Significantly, petitioner's admission was done not thru his counsel but by Dr. Martin
himself under oath, Such verified admission constitutes an affidavit, and, therefore,
receivable in evidence against him. Petitioner became bound by his admission. For
Cecilia to avail herself of her husband's admission and use the same in her action
for legal separation cannot be treated as malpractice.
Thus, the acquittal of Atty. Felix, Jr. in the administrative case amounts to no more
than a declaration that his use of the documents and papers for the purpose of
securing Dr. Martin's admission as to their genuiness and authenticity did not
constitute a violation of the injunctive order of the trial court. By no means does the
decision in that case establish the admissibility of the documents and papers in
question.
It cannot be overemphasized that if Atty. Felix, Jr. was acquitted of the charge of
violating the writ of preliminary injunction issued by the trial court, it was only
because, at the time he used the documents and papers, enforcement of the order
of the trial court was temporarily restrained by this Court. The TRO issued by this
Court was eventually lifted as the petition for certiorari filed by petitioner against

the trial court's order was dismissed and, therefore, the prohibition against the
further use of the documents and papers became effective again.
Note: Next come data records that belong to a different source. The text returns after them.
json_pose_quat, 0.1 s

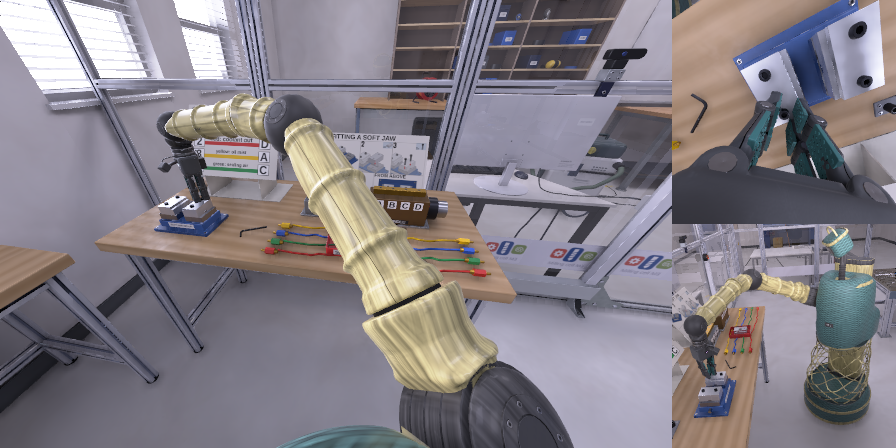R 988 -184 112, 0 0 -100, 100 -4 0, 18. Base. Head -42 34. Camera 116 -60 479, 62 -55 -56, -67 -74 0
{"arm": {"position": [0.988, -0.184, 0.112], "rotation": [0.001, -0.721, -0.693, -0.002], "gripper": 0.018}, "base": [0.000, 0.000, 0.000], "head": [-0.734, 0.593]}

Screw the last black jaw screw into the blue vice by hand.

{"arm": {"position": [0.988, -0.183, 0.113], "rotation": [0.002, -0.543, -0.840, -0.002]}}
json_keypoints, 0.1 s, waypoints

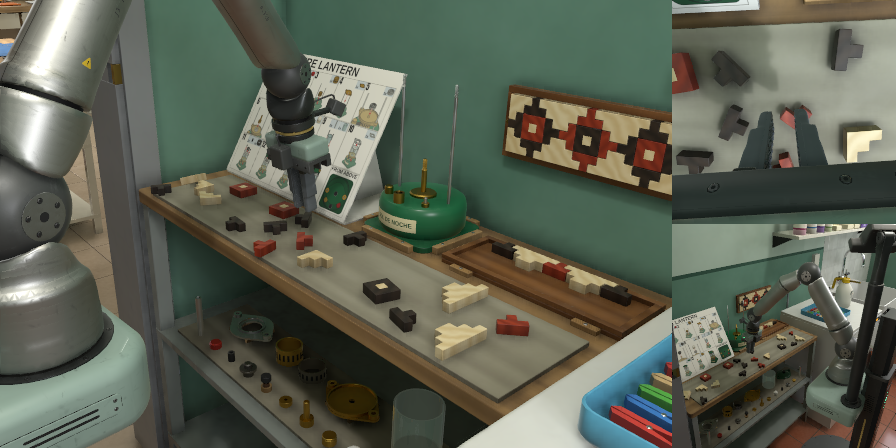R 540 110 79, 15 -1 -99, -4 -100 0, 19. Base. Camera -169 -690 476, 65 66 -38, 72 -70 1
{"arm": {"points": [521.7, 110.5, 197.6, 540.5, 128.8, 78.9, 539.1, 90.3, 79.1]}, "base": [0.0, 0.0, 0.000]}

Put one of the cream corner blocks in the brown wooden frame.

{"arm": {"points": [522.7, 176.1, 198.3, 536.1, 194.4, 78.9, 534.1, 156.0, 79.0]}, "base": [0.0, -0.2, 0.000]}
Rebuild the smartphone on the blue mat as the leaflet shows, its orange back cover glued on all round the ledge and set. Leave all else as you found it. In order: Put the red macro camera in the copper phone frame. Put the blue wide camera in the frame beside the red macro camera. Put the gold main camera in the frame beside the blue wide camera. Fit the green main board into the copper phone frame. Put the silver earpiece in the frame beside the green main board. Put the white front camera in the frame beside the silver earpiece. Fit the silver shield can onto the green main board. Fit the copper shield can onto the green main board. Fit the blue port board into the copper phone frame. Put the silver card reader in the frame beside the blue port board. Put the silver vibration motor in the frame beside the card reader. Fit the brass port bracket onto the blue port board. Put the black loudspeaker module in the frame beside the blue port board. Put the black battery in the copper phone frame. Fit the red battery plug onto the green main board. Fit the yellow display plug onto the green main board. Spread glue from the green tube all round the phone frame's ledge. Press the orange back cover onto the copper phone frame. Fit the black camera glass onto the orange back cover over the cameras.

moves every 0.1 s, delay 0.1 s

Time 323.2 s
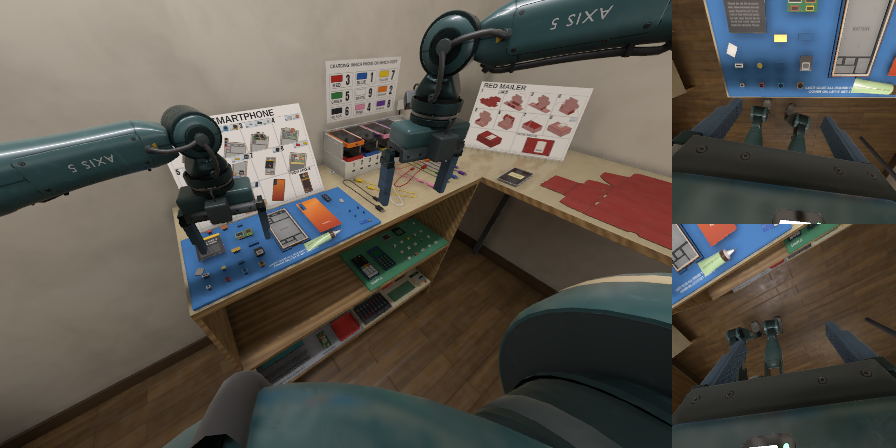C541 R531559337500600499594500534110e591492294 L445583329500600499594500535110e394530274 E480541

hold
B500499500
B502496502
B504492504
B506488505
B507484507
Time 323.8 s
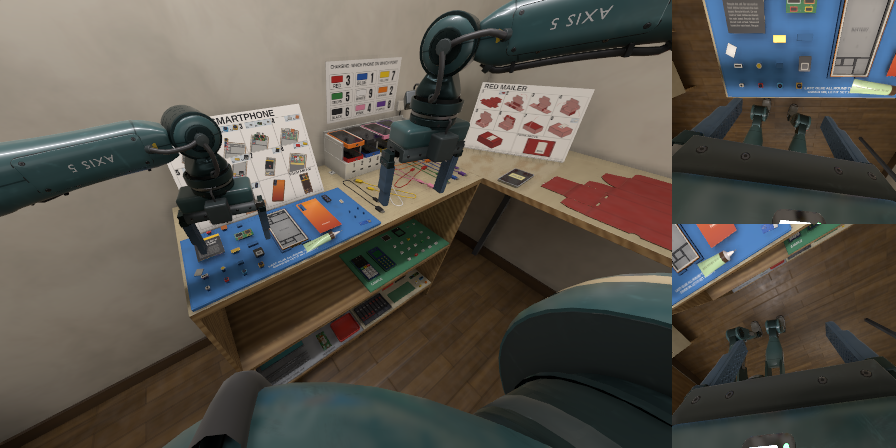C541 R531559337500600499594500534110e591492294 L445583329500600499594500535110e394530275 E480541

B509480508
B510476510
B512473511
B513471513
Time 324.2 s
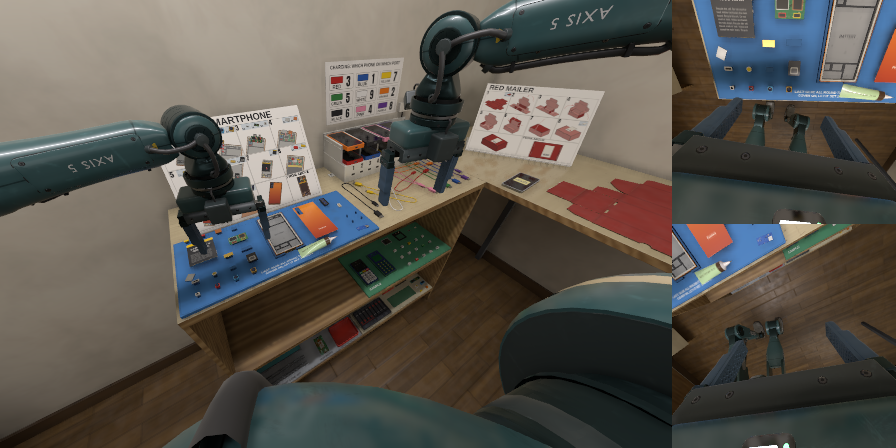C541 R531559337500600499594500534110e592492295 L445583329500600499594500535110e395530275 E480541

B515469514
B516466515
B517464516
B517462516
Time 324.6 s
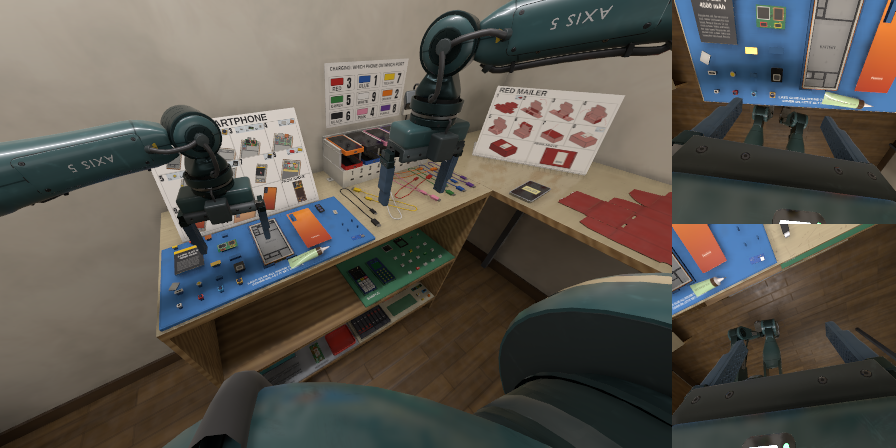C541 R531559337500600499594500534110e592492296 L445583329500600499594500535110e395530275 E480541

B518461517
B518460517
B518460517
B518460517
Indeed the documents and papers in question are inadmissible in evidence. The
constitutional injunction declaring "the privacy of communication and
correspondence [to be] inviolable"3 is no less applicable simply because it is the
wife (who thinks herself aggrieved by her husband's infidelity) who is the party
against whom the constitutional provision is to be enforced. The only exception to
the prohibition in the Constitution is if there is a "lawful order [from a] court or when
public safety or order requires otherwise, as prescribed by law." 4 Any violation of
this provision renders the evidence obtained inadmissible "for any purpose in any
proceeding." 5
The intimacies between husband and wife do not justify any one of them in breaking
the drawers and cabinets of the other and in ransacking them for any telltale
evidence of marital infidelity. A person, by contracting marriage, does not shed
his/her integrity or his right to privacy as an individual and the constitutional
protection is ever available to him or to her.
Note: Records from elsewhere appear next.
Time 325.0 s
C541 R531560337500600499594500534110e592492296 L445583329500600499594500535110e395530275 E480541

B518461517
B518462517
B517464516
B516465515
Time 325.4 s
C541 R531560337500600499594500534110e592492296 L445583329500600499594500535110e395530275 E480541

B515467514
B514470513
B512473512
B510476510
The law insures absolute freedom of communication between the spouses by
making it privileged. Neither husband nor wife may testify for or against the other
without the consent of the affected spouse while the marriage subsists. 6 Neither
may be examined without the consent of the other as to any communication
received in confidence by one from the other during the marriage, save for specified
exceptions.7 But one thing is freedom of communication; quite another is a
compulsion for each one to share what one knows with the other. And this has
nothing to do with the duty of fidelity that each owes to the other.
WHEREFORE, the petition for review is DENIED for lack of merit.
SO ORDERED.
Regalado, Romero and Puno, JJ., concur.